Comparison of low-velocity impact behavior of thick laminated composite structure with experimental and modeling technique

Abstract

In this study, the dynamic behavior under low-veloctiy impact of E-glass epoxy unidirectional thick laminated composite structure was investigated by numerical methods and compared with experimental results. Thereby, it was aimed to detect the impact behavior of the composite structures with numerical analysis program for reducing experimental tests on these composite structures. LS-DYNA finite element method (FEM) software was used for numerical modeling. The material model MAT055, which is based on the Tsai–Wu matrix failure modeling on damage mechanics, was selected for the analyses in LS-DYNA. Low-velocity impact analyses have been carried out on composite structures at various impact energies as a range of 15–250 J as similar to experiments.

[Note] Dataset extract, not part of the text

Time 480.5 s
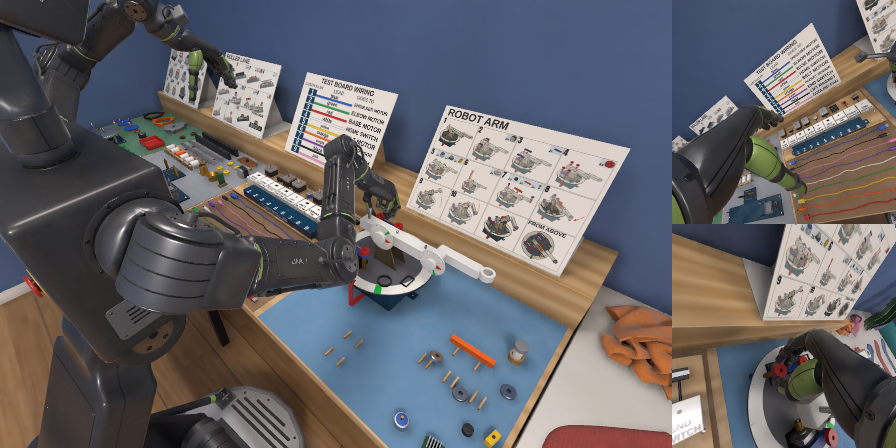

From the analysis of the plots, it can be seen that the values of absorption energy provided by the FEM analyses are close to the experimental values at all impact energy levels. It can be determined that the mean difference between the absorption energy levels provided from the experimental and numerical studies is 1.81%. In the same studies, matrix cracking was observed at 50 J impact energy value and full penetration was observed at 250 J impact energy. The error rate between the values obtained using the derived impact energy prediction equation and the values obtained as a result of numerical analysis was maximum 5.26%. Thus, derived equation was found to be reasonable for use in predicting the absorption energy. As a result, these values indicate that the experimental results are agreed well with the numerical results. Highlights: Dynamic behavior under impact of thick laminated composite was investigated. Impact analyses were performed at impact energies as a range of 15–250 J. At 250 J impact energy, the composite deformed with full penetration damage. Impact damage areas were calculated according to impact energy levels. It would be useful to use numerical analysis method in terms of cost and time.